POST your input parameters to the model's REST endpoint (shown in the API tab of this playground) with your WaveSpeedAI API key in the Authorization header. Submission returns a prediction ID; poll the prediction endpoint until status flips to "completed", then read the output URL from the result. The playground generates a ready-to-paste code sample in Python, JavaScript, or cURL for whatever inputs you've set. Full request/response shape is documented at https://wavespeed.ai/docs/docs-api/stability-ai/stability-ai-stable-diffusion-3.5-large-turbo.
Stable Diffusion 3.5 Large Turbo starts at $0.040 per run. That figure is the base price — the final charge scales with the parameters you set in the form (output size, length, count, references, or whatever knobs this model exposes), so a higher-quality or larger output costs more than a minimal one. The exact cost for your current input is shown live next to the Generate button before you submit, and the actual per-call charge is recorded on the prediction afterwards.
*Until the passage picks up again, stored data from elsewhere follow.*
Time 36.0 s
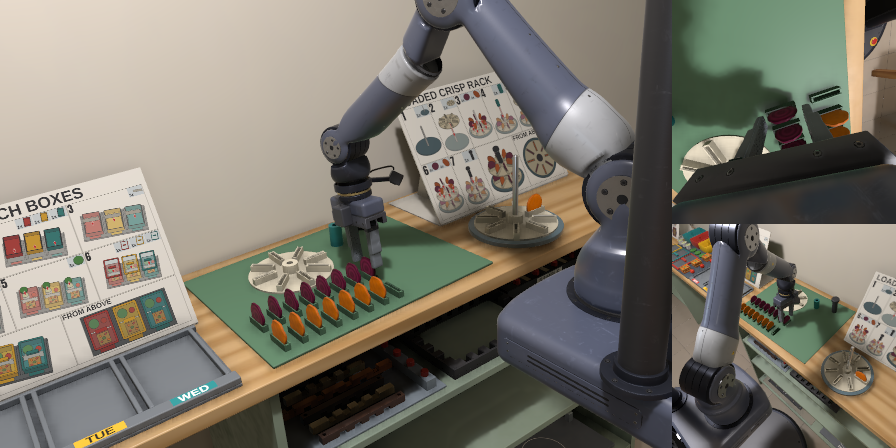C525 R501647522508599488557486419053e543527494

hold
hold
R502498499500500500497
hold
Key inputs: `prompt`, `image`, `aspect_ratio`, `seed`, `enable_base64_output`. The full JSON schema (types, defaults, allowed values) is rendered above the Generate button and mirrored in the API reference at https://wavespeed.ai/docs/docs-api/stability-ai/stability-ai-stable-diffusion-3.5-large-turbo.
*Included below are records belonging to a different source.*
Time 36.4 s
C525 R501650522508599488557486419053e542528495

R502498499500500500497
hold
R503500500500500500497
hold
Average end-to-end generation time on WaveSpeedAI is around 3 seconds per request — measured across recent runs. Queue time scales with global demand; live status is visible in the prediction record.
Commercial usage rights depend on the model's license, set by its provider (Stability AI). The license summary appears on the model card above; see WaveSpeedAI's Terms of Service for platform-level conditions.